TITLE:
Dynamic Conditional Feature Screening: A High-Dimensional Feature Selection Method Based on Mutual Information and Regression Error
AUTHORS:
Yi Zhao, Guangming Deng
KEYWORDS:
High-Dimensional Feature Screening, Conditional Mutual Information, Regression Error Difference, Dynamic Weighting, Dynamic Thresholding, Macroeconomic Forecasting, FRED-MD Dataset
JOURNAL NAME:
Open Journal of Statistics,
Vol.15 No.2,
April
22,
2025
ABSTRACT: Current high-dimensional feature screening methods still face significant challenges in handling mixed linear and nonlinear relationships, controlling redundant information, and improving model robustness. In this study, we propose a Dynamic Conditional Feature Screening (DCFS) method tailored for high-dimensional economic forecasting tasks. Our goal is to accurately identify key variables, enhance predictive performance, and provide both theoretical foundations and practical tools for macroeconomic modeling. The DCFS method constructs a comprehensive test statistic by integrating conditional mutual information with conditional regression error differences. By introducing a dynamic weighting mechanism, DCFS adaptively balances the linear and nonlinear contributions of features during the screening process.

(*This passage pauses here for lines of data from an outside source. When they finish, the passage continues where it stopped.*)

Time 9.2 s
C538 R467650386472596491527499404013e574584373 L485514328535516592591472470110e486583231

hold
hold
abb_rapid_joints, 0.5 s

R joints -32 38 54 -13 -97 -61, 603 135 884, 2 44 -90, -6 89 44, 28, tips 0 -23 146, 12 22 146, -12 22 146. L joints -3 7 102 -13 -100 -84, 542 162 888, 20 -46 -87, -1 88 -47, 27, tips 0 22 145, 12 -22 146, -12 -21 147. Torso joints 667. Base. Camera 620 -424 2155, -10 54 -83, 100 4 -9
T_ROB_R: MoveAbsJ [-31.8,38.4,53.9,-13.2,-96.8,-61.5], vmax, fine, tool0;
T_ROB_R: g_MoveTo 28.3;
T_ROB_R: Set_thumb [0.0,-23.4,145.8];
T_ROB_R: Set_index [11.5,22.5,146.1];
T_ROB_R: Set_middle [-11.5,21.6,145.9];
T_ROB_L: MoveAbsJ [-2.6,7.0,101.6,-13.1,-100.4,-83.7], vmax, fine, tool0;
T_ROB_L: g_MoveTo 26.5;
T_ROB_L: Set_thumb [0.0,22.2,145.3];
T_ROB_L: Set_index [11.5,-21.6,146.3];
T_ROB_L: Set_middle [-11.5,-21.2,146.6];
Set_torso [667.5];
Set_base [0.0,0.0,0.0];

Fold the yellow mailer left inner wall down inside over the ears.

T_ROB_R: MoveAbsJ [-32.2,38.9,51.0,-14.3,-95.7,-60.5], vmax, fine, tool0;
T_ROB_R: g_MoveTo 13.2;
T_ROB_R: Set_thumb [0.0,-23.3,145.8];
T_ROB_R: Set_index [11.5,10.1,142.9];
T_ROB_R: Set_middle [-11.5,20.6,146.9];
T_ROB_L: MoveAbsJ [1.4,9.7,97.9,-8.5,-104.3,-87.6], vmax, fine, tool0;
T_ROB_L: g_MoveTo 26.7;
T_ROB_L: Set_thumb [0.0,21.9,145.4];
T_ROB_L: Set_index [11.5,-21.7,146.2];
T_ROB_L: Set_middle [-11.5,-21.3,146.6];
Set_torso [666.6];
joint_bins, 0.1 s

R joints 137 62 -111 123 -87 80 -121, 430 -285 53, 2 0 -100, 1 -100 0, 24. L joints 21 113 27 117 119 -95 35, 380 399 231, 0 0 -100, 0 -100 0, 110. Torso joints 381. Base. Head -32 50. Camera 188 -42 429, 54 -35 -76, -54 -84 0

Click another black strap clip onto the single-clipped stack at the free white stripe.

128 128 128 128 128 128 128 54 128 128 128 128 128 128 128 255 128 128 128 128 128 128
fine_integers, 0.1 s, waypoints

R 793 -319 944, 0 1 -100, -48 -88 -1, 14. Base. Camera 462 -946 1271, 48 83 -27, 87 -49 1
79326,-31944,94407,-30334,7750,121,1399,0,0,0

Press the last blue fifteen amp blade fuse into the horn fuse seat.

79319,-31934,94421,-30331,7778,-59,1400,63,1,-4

In addition, a dynamic thresholding mechanism is designed to effectively control the false discovery rate (FDR), thereby improving the stability and reliability of the screening results. On the theoretical front, we rigorously prove that the proposed method satisfies the sure screening property and rank consistency, ensuring accurate identification of the truly important feature set in high-dimensional settings. Simulation results demonstrate that under purely linear, purely nonlinear, and mixed dependency structures, DCFS consistently outperforms classical screening methods such as SIS, CSIS, and IG-SIS in terms of true positive rate (TPR), false discovery rate (FDR), and rank correlation. These results highlight the superior accuracy, robustness, and stability of our method. Furthermore, an empirical analysis based on the U.S. FRED-MD macroeconomic dataset confirms the practical value of DCFS in real-world forecasting tasks. The experimental results show that DCFS achieves lower prediction errors (RMSE and MAE) and higher R2 values in forecasting GDP growth. The selected key variables—including the Industrial Production Index (IP), Federal Funds Rate, Consumer Price Index (CPI), and Money Supply (M2)—possess clear economic interpretability, offering reliable support for economic forecasting and policy formulation.